The police and fire department quickly arrived. Two officers tried to use a fire truck's ladder to enter the building, but were shot at by Essex. A few minutes later, Essex shot and killed NOPD Officers Phillip Coleman and Paul Persigo from his perch on the 18th floor. Times-Picayune photographer G.E. Arnold took an iconic photo as Coleman died of a head wound in Duncan Plaza. Arnold also captured a shot of a wounded Eighth District NOPD officer, Ken Solis, shot in the shoulder and leaning against a tree as another officer, Dave McCann, was trying to stop the bleeding, all while other police and bystanders take cover. While trying to rescue trapped officers, Deputy Superintendent Louis Sirgo was fatally shot in the spine by Essex. Lt. Lewis Townsend, a Tulane medical student, walked into the open field to carry Sirgo out of the line of fire, then returned to class.
Seeing the story on TV, Lt. General Chuck Pitman of the United States Marine Corps offered the use of a CH-46 military helicopter to assist the police officers. The helicopter was loaded with armed men and dispatched to the hotel. By this time, Essex had retreated up to the roof of the building where he and the helicopter exchanged many rounds over many hours. As nightfall came, Essex managed to hole himself up in a concrete cubicle that would protect him in the southeast side of the roof. As he stepped out once again in the open to fire again on the helicopter, and after hitting the helicopter's transmission, Essex was barraged with fatal gunfire from police sharpshooters on the roofs of adjacent buildings as well as the automatic weapons aboard the helicopter. An autopsy later revealed more than 200 gunshot wounds.
Before the attack, the television station WWL received a handwritten note from Essex. It read:
Africa greets you. On December 31, 1972, aprx. 11 p.m., the downtown New Orleans Police Department will be attacked. Reason — many, but the death of two innocent brothers will be avenged. And many others.P.S. Tell pig Giarrusso the felony action squad ain't shit.Mata





Both were veterans, had the Baton Rouge precursors of police killing blacks, used Pan-African flags, followed Black Power movements, employed sniper shooting sprees, and left five police officers dead. Both were killed when law enforcers used unconventional killing machines - in the case from 1973, a military helicopter, and in the latest, a bomb carrying robot.

Micah X. Johnson and Mark James Essex.

The overlaps are chilling. 







5 comments:

Tom Mellett said...

Looking at the names, I am struck by the X appearing in both. With the name Mark, I could not help but blurt out: “X marks the spot,” since that summarizes my research here with Google Maps on the Gaia Grid.

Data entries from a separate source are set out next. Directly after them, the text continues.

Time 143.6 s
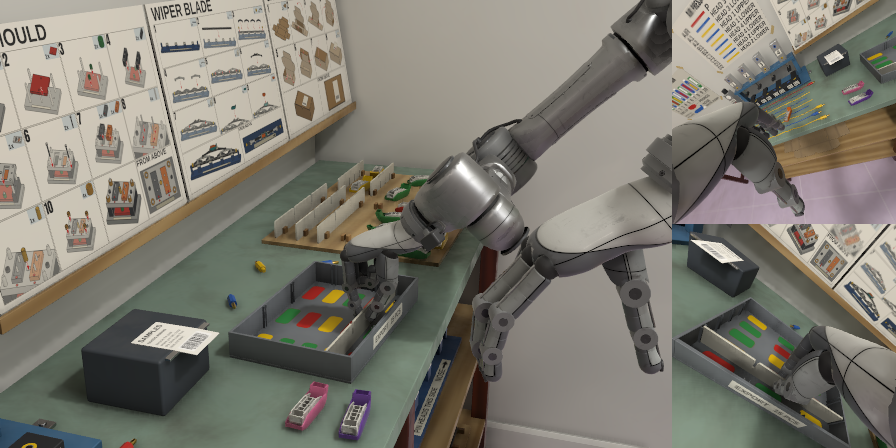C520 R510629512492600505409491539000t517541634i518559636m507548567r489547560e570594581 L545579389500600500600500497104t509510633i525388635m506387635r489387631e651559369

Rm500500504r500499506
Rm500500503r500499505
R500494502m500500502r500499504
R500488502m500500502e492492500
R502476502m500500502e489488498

The name Essex I sounded out as “SX” and then I saw the screaming headline of the British tabloid The Sun: COP KILLER MICAH X

So we have Micah X and Mark SX. Both names then evoke: Malcolm X

Because I grew up in a neighborhood of NYC just North of Harlem, then the only Muslims I knew of were Black Muslims, usually followers of the Nation of Islam, whose great leader Elijah Muhammed recognized the potential of a young black man named Malcolm Little. Elijah told Malcolm to ditch his “white slave-master” name and replace it with a simple X.

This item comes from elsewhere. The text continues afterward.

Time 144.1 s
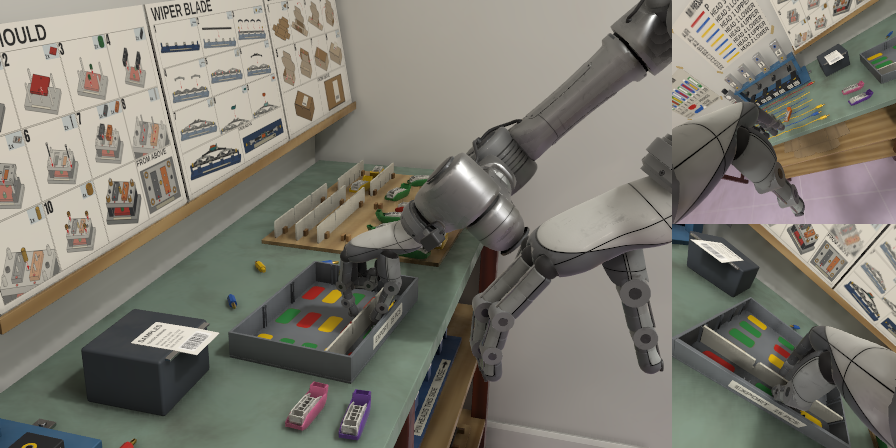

If we go back to the Trinidad, CO train-car accident site, County Road 32 is only a half-mile long, its Eastern termination on the RR crossing and its Western end being the area just North of Trinidad called El Moro.

El Moro is the Moor and the Moor is the medieval designation for Muslims, specifically Black Muslims who came from North Africa to Spain and Italy. Think of Shakespeare's tragedy “Othello” with Othello and Iago being Moors, whose race is traditionally interpreted as black from Africa.

The X for Micah does stand for Xavier, which evokes St. Francis Xavier, in 1540, a co-founder of the Jesuit order with St. Ignatius Loyola. Here his entry in the Catholic Encyclopedia
http://www.newadvent.org/cathen/06233b.htm

And, in 1953, Justice Antonin Scalia graduated from Xavier High School in NYC, not only an elite academic Jesuit prep school, but also including a Regiment (Junior ROTC) though no longer mandatory after 1972.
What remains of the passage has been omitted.